Les projets en cours – budget 2026 visant l’équilibre, restitution échelonnée des dépôts – apparaissent taillés sur mesure pour l’ABL : dilution des pertes sur les comptes juniors, sauvegarde des actionnaires majoritaires à hauteur de 70 %. Ils s’éloignent des standards FMI – transparence des bilans via audits indépendants comme PwC – et des attentes populaires pour un déblocage intégral. L’opacité budgétaire s’éternise, avec 16,5 milliards dus par la BDL à l’État escamotés des rapports officiels.
Réformes en sablier : FATF, fiscalité et emprise ABL
L’incertitude régnante s’incarne dans des réformes figées dans un sablier géant. Le GAFI (FATF) a confirmé le maintien du Liban sur sa liste grise le 24 octobre, reportant tout reporting exhaustif et brandissant la menace d’une inscription en liste noire sans progrès décisifs en matière de lutte contre le blanchiment (AML) et le financement du terrorisme (CTF) : 12 items en suspens, dont l’instauration d’un registre des bénéficiaires effectifs, bloqué au Parlement. Les répercussions sont immédiates : banques étrangères ferment des comptes d’ONG libanaises, gonflant les transferts humanitaires via les réseaux informels hawala de 20 %.

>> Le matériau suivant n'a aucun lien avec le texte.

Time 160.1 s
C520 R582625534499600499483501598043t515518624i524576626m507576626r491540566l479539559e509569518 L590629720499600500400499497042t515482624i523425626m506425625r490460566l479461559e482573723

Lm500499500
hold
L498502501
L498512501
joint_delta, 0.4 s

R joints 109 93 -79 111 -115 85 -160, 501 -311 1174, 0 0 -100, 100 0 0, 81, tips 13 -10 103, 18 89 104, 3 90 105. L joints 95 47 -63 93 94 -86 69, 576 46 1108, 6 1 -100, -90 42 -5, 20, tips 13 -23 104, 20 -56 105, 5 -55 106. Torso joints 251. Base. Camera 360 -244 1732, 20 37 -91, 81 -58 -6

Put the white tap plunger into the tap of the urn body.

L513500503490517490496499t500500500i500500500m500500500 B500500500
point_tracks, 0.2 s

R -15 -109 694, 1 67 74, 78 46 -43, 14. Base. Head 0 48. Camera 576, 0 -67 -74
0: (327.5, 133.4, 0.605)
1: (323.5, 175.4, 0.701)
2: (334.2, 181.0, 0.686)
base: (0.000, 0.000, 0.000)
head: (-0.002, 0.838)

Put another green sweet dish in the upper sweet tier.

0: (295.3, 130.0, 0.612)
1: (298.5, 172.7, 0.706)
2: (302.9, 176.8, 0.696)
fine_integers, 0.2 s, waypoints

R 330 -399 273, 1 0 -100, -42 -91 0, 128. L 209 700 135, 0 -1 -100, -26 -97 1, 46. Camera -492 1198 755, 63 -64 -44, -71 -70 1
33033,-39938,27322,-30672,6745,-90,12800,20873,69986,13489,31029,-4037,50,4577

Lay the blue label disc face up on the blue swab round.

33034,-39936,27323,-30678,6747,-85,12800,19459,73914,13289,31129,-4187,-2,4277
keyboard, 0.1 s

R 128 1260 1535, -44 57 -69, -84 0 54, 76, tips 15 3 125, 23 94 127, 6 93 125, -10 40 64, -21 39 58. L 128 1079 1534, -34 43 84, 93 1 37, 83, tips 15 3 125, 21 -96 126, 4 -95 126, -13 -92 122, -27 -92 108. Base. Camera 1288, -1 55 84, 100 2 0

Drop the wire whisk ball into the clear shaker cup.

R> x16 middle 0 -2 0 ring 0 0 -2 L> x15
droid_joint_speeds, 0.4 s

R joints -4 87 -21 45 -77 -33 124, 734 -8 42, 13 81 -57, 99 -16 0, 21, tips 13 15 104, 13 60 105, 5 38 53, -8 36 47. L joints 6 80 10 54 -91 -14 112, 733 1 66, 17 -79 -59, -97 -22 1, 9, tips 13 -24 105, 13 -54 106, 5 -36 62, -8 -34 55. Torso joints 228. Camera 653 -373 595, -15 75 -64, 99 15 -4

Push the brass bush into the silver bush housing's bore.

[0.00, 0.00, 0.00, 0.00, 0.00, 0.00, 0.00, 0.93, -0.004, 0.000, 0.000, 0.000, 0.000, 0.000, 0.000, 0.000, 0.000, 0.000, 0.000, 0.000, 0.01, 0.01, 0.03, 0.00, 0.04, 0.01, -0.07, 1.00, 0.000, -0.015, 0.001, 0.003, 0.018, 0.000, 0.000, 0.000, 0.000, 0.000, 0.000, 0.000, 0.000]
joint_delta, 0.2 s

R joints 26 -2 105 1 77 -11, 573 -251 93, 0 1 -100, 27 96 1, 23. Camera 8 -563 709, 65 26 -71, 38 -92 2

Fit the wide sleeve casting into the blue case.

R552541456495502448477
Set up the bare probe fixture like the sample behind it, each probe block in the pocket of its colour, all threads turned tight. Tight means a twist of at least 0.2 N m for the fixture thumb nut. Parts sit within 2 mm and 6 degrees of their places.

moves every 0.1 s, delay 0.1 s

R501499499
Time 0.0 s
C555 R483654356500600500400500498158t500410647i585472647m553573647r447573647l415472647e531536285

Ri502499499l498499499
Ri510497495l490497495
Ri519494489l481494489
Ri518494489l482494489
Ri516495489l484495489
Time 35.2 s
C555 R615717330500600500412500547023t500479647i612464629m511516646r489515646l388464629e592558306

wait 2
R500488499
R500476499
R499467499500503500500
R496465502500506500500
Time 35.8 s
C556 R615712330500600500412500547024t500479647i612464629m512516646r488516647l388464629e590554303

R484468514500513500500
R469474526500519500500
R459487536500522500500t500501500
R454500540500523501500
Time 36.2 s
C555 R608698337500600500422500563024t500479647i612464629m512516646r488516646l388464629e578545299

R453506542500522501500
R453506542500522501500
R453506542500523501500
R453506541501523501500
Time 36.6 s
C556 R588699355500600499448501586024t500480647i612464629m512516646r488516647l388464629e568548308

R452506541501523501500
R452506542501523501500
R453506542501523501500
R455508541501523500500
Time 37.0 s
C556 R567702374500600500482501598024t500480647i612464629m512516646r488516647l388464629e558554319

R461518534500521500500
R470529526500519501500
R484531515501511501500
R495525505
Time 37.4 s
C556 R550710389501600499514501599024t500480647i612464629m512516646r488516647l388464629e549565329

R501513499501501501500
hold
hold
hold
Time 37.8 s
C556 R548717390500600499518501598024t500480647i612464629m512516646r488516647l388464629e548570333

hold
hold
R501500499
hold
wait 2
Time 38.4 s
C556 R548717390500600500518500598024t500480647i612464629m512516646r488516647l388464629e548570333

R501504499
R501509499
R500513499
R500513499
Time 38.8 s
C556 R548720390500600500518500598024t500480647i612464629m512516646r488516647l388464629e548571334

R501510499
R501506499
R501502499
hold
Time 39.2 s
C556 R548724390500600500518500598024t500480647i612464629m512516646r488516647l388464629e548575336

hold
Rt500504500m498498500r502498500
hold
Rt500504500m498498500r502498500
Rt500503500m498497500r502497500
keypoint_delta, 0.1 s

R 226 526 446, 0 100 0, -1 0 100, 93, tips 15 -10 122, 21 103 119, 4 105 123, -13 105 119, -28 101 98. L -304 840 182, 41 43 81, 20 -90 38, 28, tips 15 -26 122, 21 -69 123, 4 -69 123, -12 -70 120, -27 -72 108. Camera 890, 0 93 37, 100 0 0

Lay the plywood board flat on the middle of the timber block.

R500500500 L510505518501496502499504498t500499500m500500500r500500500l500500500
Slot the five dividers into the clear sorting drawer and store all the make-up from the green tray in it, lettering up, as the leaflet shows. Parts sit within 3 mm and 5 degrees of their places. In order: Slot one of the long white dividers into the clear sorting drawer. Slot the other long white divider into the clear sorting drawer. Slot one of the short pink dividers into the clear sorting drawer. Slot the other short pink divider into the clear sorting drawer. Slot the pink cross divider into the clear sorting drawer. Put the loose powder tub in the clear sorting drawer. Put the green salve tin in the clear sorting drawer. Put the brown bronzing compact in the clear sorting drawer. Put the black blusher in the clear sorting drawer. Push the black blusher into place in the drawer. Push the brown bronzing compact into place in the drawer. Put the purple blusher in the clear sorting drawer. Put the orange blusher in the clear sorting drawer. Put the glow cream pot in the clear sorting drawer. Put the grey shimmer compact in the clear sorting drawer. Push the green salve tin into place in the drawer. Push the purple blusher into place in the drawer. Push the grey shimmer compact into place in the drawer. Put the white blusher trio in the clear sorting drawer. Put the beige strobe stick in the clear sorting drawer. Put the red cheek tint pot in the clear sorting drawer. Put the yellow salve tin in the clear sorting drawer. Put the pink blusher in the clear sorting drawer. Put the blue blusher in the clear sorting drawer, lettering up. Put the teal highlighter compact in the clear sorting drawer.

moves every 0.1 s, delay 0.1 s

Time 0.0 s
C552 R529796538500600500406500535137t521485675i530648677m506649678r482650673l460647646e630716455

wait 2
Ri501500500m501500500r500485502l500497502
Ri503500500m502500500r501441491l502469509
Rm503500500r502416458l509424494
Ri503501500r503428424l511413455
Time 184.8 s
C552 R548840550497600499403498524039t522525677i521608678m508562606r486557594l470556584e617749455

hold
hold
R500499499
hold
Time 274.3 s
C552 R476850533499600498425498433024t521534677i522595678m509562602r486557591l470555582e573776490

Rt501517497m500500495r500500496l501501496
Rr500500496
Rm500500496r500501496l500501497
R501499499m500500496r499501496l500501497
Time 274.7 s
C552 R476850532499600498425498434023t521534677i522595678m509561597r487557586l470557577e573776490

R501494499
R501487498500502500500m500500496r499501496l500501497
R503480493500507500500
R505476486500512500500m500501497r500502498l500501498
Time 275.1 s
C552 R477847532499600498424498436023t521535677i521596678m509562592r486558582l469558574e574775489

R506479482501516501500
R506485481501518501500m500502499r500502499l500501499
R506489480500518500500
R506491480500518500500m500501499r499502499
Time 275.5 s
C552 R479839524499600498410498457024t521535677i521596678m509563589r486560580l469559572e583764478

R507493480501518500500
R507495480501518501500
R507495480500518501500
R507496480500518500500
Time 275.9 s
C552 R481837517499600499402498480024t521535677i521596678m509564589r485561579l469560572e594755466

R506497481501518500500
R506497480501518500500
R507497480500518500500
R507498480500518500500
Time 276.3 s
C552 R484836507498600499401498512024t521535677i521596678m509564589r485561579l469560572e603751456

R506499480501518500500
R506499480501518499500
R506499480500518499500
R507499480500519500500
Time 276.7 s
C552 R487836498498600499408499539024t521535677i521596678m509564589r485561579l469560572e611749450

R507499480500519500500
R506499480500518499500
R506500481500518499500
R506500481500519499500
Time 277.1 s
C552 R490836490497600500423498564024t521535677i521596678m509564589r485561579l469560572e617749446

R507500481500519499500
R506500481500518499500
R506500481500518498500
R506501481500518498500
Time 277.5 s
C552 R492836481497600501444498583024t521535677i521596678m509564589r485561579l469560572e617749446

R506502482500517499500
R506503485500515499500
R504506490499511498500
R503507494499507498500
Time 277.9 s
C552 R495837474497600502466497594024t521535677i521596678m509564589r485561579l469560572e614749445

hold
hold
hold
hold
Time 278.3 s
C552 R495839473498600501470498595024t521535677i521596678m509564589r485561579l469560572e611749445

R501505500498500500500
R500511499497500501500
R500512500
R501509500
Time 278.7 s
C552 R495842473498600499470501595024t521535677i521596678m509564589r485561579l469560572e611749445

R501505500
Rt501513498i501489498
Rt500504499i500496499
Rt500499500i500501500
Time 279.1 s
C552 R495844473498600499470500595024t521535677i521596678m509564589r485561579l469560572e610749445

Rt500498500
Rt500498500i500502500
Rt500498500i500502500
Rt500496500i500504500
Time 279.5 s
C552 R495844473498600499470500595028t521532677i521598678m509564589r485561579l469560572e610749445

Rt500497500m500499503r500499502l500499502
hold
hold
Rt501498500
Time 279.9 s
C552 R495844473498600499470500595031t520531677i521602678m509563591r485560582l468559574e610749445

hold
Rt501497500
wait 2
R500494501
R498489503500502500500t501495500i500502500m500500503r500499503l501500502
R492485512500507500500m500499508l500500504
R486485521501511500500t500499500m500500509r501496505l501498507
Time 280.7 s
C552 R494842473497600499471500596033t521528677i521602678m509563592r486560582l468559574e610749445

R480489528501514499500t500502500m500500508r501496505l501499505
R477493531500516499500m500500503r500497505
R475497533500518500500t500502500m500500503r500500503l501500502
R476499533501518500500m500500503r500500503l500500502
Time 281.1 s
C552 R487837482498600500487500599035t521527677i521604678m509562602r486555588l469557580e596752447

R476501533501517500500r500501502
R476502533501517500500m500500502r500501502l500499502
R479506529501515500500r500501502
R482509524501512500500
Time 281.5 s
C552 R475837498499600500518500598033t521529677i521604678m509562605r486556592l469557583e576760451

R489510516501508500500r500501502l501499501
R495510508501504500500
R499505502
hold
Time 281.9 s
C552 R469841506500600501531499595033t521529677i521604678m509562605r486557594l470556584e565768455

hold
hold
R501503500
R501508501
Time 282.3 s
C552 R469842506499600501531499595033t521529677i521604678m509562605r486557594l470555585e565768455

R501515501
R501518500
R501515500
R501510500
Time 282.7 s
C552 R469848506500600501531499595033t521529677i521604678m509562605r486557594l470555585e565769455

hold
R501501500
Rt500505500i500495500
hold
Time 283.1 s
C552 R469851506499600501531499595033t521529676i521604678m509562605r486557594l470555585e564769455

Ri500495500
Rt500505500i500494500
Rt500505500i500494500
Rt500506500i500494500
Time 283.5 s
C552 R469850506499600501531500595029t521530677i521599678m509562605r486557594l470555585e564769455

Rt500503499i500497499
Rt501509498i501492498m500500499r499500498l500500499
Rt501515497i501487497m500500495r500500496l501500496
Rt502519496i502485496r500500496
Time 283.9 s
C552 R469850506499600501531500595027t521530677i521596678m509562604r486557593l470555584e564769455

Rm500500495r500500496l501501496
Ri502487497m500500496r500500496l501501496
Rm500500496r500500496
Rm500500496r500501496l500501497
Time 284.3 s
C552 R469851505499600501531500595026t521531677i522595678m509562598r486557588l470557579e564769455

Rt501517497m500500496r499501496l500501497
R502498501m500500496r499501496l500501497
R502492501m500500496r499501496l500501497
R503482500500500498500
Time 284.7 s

La fiscalité patine : la TVA reste gelée à 11 %, les privatisations avancent au ralenti – Middle East Airlines demeure 100 % étatique, Électricité du Liban morcelée sans appels d’offres lancés. La BDL entrave le processus via 137 circulaires restrictives, plafonnant les retraits cash à 10 000 dollars ; l’ABL prépare ses plans de viabilité pour mars 2026, prévoyant une absorption de 25 % des pertes par recapitalisation privée. Le FMI, à l’issue de sa mission close le 25 septembre, insiste : « Renforcer la loi bancaire pour un bail-in effectif, instaurer une taxe progressive sur les hauts revenus à 25 % ». Yassine Jaber rétorque par un « équilibre budgétaire sans nouvelles ponctions », mais les blocages parlementaires persistent.
En définitif, 3.5% … ce n’est pas de quoi à pavoiser.